Censorship ordinance gave no time limit to return decisions on obscenity

 

The Illinois courts had permanently enjoined Teitel Film Corp. from showing certain motion pictures in Chicago based on its Chicago Motion Picture Censorship Ordinance. The ordinance allowed 50 to 57 days to complete the administrative process, and there was no time limit on returning decisions regarding obscenity. The film company had challenged the ordinance as unconstitutional on its face and as applied.

 

Court struck down ordinance only because of the time-consuming review provisions

 

Without reaching the question of whether or not the films were obscene, the Supreme Court struck down Chicago’s ordinance because of its time-consuming provisions for review of the censorship board’s decisions. Citing Freedman v.
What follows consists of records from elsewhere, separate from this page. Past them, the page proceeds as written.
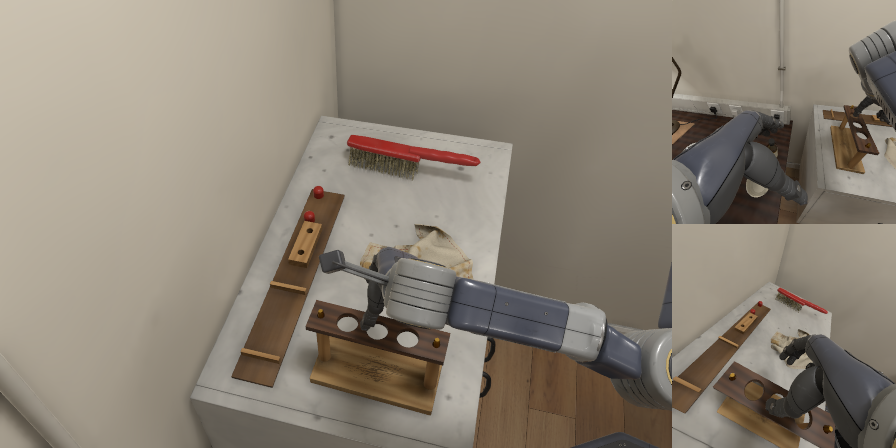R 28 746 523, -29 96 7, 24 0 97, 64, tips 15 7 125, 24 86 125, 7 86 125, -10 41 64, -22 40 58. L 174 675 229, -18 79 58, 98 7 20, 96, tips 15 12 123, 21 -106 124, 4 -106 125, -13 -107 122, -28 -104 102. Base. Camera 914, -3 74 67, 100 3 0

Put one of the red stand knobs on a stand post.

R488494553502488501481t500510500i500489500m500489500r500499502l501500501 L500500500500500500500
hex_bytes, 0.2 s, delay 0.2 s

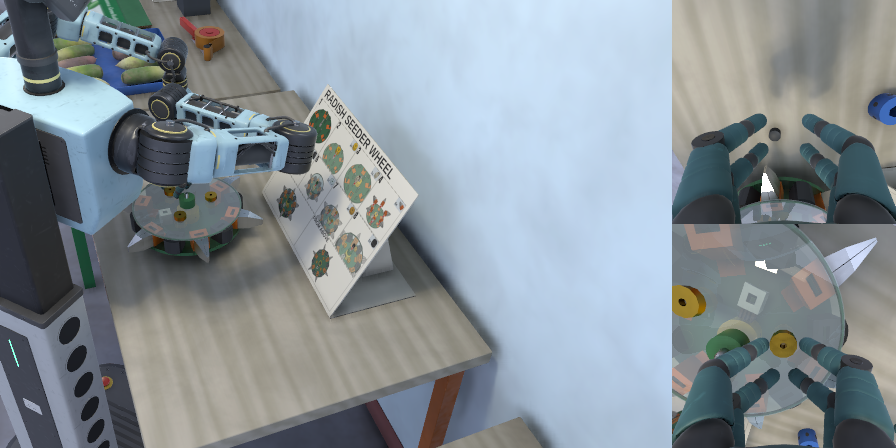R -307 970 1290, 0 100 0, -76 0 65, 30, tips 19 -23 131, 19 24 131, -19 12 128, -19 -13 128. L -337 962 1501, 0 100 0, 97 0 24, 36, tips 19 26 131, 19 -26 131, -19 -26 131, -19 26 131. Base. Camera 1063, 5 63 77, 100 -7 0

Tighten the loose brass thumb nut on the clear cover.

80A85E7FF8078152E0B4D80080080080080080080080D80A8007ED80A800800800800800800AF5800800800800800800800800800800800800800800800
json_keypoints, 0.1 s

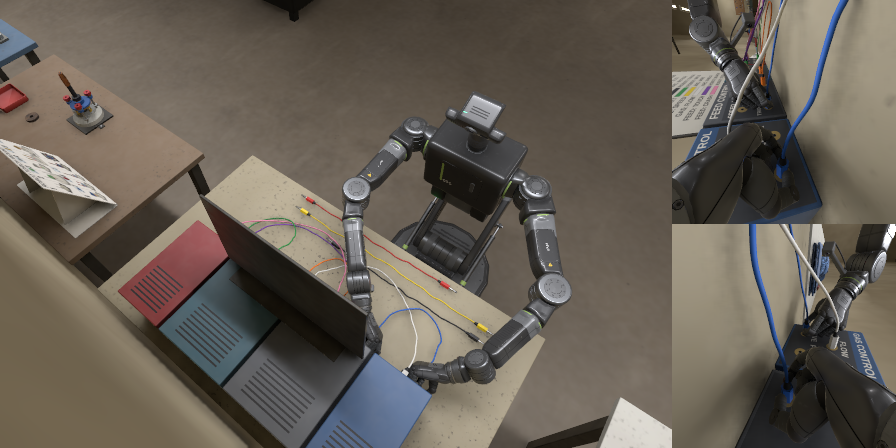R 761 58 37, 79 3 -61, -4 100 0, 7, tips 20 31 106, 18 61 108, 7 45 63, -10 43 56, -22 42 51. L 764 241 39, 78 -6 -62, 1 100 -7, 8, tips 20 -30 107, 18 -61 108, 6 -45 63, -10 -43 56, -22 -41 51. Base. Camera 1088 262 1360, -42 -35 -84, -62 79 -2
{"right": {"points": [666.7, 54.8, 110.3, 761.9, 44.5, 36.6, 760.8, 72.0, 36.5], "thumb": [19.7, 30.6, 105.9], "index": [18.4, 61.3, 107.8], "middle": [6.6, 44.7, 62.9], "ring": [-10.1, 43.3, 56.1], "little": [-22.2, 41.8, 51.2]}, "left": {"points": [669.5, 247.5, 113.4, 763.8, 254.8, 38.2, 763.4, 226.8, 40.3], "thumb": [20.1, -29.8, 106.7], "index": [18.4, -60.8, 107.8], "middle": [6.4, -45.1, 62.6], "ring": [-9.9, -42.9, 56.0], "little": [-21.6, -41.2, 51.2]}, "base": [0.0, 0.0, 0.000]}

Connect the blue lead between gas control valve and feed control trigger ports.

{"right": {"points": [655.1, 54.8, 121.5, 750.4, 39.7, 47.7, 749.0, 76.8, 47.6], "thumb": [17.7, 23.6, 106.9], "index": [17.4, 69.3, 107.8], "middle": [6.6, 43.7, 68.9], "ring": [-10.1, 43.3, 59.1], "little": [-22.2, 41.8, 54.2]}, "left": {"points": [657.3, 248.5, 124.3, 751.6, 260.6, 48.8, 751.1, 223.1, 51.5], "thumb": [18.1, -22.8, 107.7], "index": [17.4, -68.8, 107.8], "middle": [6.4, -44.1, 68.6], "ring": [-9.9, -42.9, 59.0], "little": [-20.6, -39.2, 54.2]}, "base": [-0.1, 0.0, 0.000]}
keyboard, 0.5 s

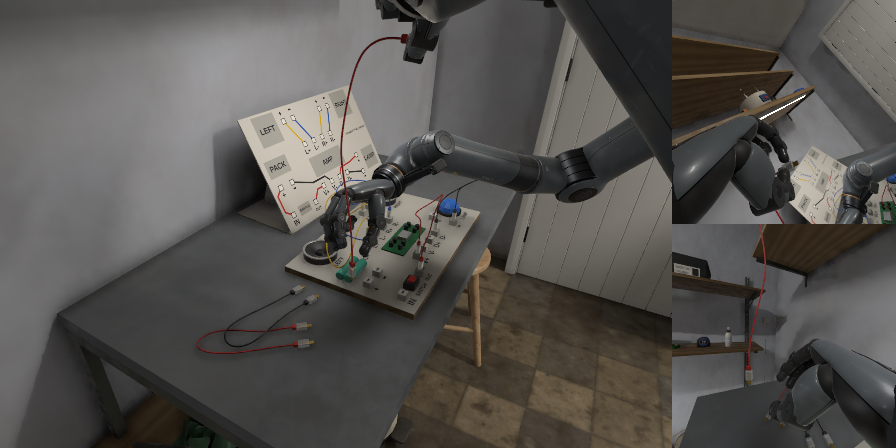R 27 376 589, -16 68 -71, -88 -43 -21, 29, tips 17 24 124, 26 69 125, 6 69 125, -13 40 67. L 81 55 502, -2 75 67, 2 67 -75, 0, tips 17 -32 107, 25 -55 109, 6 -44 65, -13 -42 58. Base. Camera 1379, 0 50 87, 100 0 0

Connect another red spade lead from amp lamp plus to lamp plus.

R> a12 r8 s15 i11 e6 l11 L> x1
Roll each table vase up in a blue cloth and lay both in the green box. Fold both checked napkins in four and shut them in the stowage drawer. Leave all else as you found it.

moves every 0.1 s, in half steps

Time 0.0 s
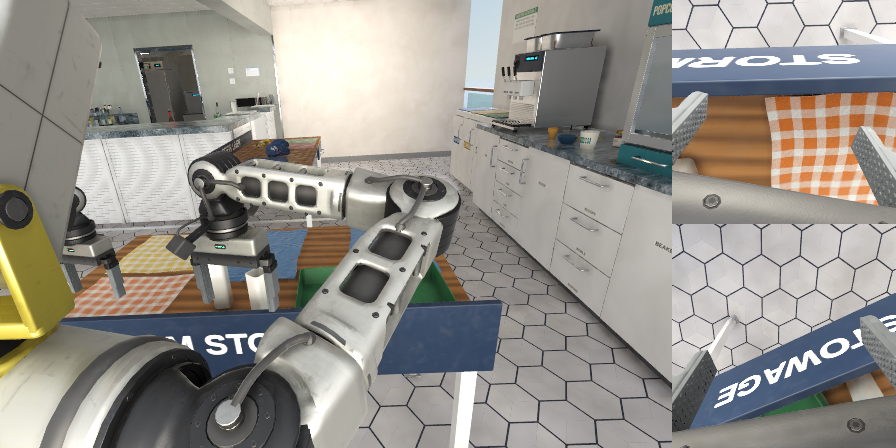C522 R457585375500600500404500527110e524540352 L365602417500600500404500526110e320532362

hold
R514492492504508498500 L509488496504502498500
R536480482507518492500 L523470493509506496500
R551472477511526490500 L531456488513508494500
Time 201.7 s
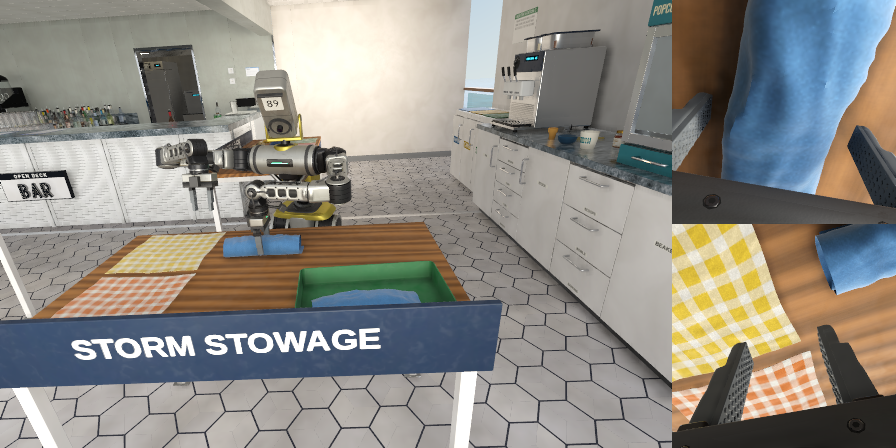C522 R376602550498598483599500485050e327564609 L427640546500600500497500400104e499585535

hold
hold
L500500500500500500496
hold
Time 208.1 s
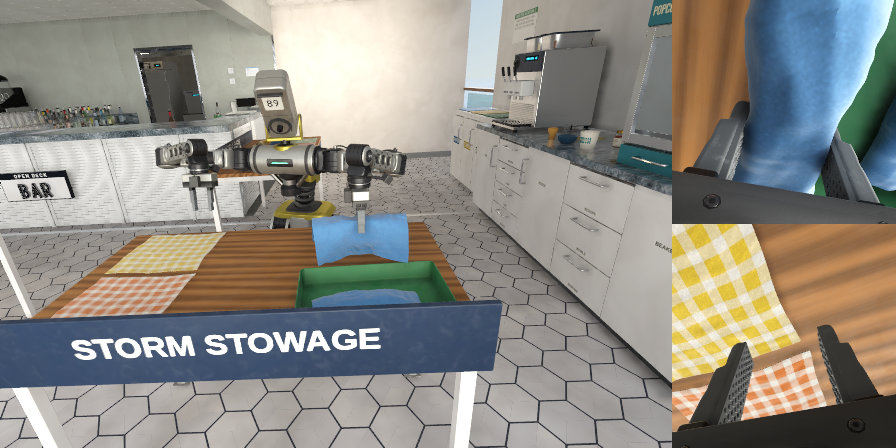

Maryland (1965) for its authority, the Court’s per curiam opinion decreed that the implementation of censorship laws had to minimize the negative consequences of erroneous decisions. Censorship regimes had to include procedural safeguards and expeditious procedures that “obviate the dangers of a censorship system.”

 

Court created “bewilderment” through divergent censorship opinions

 

The same year as this decision, the Court in Interstate Circuit, Inc. v. Dallas (1968) ruled the city’s ordinance establishing the standards by which its Motion Picture Classification Board identified films that were not suitable for minors younger than 16 years of age unconstitutionally vague. In dissent, Justice John Marshall Harlan II complained that the Court’s decisions in this case and others dealing with censorship and obscenity had created nothing but “utter bewilderment” because of the fragmented and divergent opinions handed down by the Court.